Bernard Cornwell - Stonehenge
Could it all have been done within the compass of one man's lifetime? It is possible, and the radiocarbon dates (mostly derived from scraps of antler picks abandoned in the stone holes) are scarce and confusing enough to allow for the possibility, but most scholars would plausibly argue for a much longer period. I do not believe, however, that building Stonehenge was a leisurely pursuit. There is evidence that some of the stones were erected hurriedly (by being placed in holes too shallow to support them, whereas a painstaking process would have demanded that a longer stone be fetched and substituted), and unchanging human nature alone suggests that when a great work is undertaken there is an impatience to see it finished. I am convinced, also, that the design of the sarsen Stonehenge betrays an architect. The lintels and trilithons may have been copies of wooden originals, but the monument is nevertheless unique and daring, and suggests that someone designed it, and undoubtedly that designer would have been eager to see his idea finished. For all those reasons I suspect that the building took less time than is commonly assumed.

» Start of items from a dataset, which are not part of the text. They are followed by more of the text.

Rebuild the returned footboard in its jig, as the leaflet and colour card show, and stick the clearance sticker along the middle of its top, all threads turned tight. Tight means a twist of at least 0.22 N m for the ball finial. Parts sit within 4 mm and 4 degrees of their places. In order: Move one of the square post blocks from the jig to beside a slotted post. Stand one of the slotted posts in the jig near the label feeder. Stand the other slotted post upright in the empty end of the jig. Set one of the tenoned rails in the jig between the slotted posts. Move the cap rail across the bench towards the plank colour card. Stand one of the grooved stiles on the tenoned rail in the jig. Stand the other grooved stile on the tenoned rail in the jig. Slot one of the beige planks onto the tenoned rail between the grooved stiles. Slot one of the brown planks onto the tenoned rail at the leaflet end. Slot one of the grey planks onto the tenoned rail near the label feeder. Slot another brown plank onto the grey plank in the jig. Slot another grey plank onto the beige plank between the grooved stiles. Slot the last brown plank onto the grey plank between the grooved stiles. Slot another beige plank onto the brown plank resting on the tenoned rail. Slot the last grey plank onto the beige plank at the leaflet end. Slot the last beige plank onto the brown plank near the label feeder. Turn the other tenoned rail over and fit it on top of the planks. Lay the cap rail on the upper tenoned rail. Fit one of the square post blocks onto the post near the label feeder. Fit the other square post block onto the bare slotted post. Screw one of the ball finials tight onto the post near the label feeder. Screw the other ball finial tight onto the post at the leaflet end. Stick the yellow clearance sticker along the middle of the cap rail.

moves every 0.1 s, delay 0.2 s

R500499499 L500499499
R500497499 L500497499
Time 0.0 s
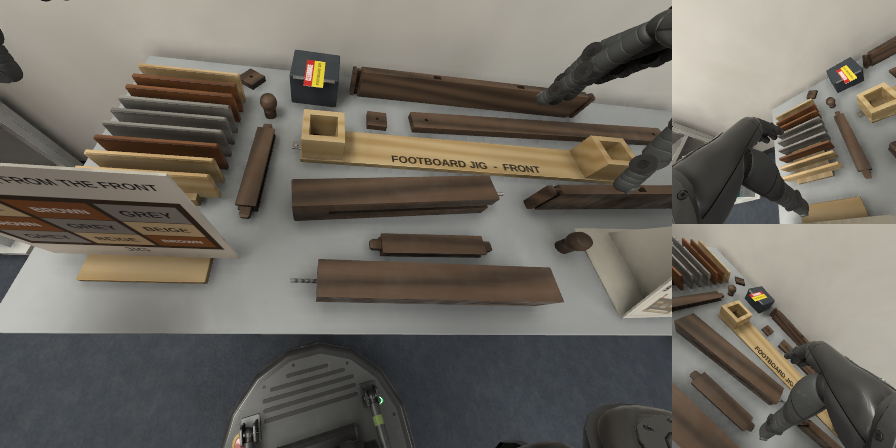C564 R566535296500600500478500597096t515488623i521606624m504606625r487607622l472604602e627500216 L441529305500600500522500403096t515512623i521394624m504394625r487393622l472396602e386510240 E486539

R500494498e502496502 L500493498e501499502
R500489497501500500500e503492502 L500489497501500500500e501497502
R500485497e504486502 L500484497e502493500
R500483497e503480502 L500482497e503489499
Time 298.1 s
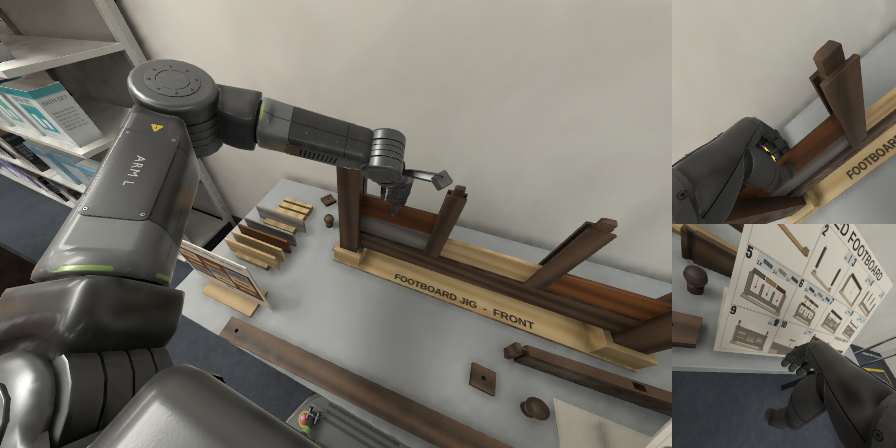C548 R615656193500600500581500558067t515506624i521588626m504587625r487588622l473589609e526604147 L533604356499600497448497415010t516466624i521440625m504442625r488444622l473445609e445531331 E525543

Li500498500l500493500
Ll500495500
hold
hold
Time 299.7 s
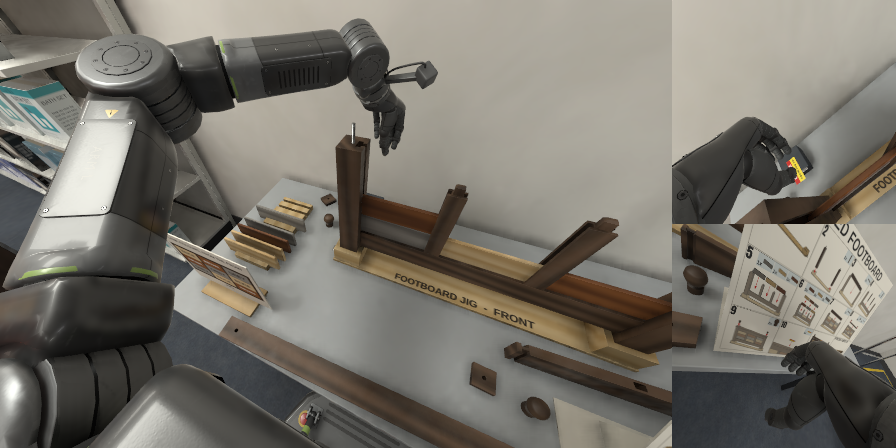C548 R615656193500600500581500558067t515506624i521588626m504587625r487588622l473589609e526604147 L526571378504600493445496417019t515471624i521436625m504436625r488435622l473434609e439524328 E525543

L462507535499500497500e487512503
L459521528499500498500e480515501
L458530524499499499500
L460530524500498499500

Yet Stonehenge itself was not finished when the great sarsens were installed. At some time, we cannot tell when, carvings of axes and daggers were hammered into some of the pillars. Then, just after 2000 BC, the discarded blue-stones were brought back. Some were placed in a circle inside the sarsen ring while the rest were made into a horseshoe within the trilithons. That ended the building process and the ruins we see today are the remnants of that Stonehenge, though some two or three hundred years after the return of the bluestones more holes were dug for a completely new double ring of stones that would have encircled the lintelled sarsen ring, but those stones were never erected. It was about the same time that the sacred path, the approach avenue which has mostly been ploughed into oblivion, was extended in a great curve to the river bank. Then, around 1500 BC, the temple seems to have been finally abandoned, and it has weathered and decayed ever since.

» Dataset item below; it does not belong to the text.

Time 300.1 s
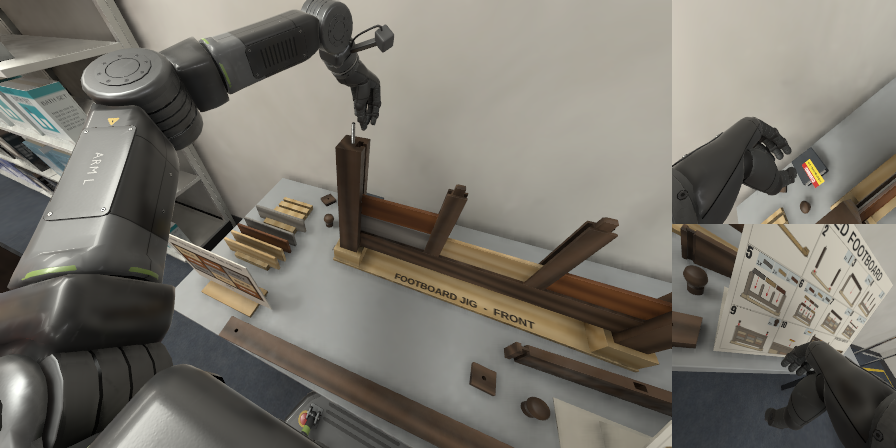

I have mentioned my considerable debt to John North's book, Stonehenge, Neolithic Man and the Cosmos (HarperCollins, 1997), and I borrowed the configuration of the abandoned bluestone henge from his suggestions. I found Aubrey Burl's books to be just as useful, specifically The Stonehenge People (J. M. Dent, London, 1987), and Prehistoric Avebury (Yale University Press, 1979). The best single introduction to the monument is David Souden's beautifully illustrated and comprehensive Stonehenge, Mysteries of the Stones and Landscape (English Heritage, 1997). I am also indebted to Rodney Castleden's The Making of Stonehenge (Routledge, London, 1993), and to the magnificent, cumbersome and awesomely expensive Stonehenge in its Landscape, Twentieth-century Excavations, edited by R. M. J. Cleal, K. E. Walker and R. Montague (English Heritage Archaeological Report 10, 1995). Lawrence Keeley's War Before Civilization (Oxford University Press, 1996) was most helpful. It is said that a picture is worth a thousand words, but Rex Nicholls's pictures, which illustrate the part-title pages of this book, are worth many times more. My thanks to him, and to Elizabeth Cartmale-Freedman who did much valuable research for me into late neolithic crops, living conditions and the findings from other archaeological sites. The errors, misjudgements and idiocies are all my own.

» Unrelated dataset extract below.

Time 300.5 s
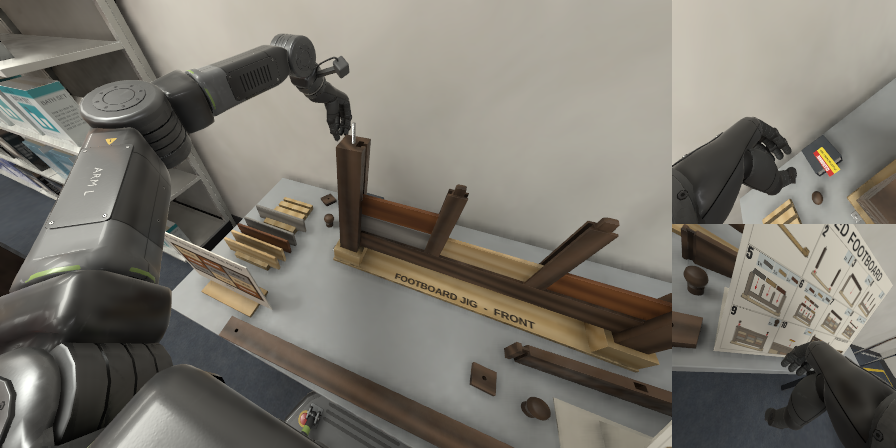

What makes Stonehenge so special? Some folk are disappointed by the ruins. Nathaniel Hawthorne, visiting the site from his native New England in the mid nineteenth century, wrote that Stonehenge was 'not very well worth seeing… one of the poorest of spectacles; and when complete it must have been even less picturesque than now'. Perhaps, yet most visitors do find the stones awe-inspiring. For some people it is the association, over ten thousand years, of one spot of our planet with humankind's spiritual longings. For others, it is the marvel of the lintels, unique for their time and still breathtaking in their architectural daring. That the monument survived at all is a miracle; over the years some stones were broken and taken away for building projects, while other stones, insufficiently buried, toppled in gales. Yet the temple stands to this day, the names of its gods forgotten and the nature of its rituals a mystery, yet still a shrine for whatever aspirations we cannot answer by technology or human effort. Long may it remain.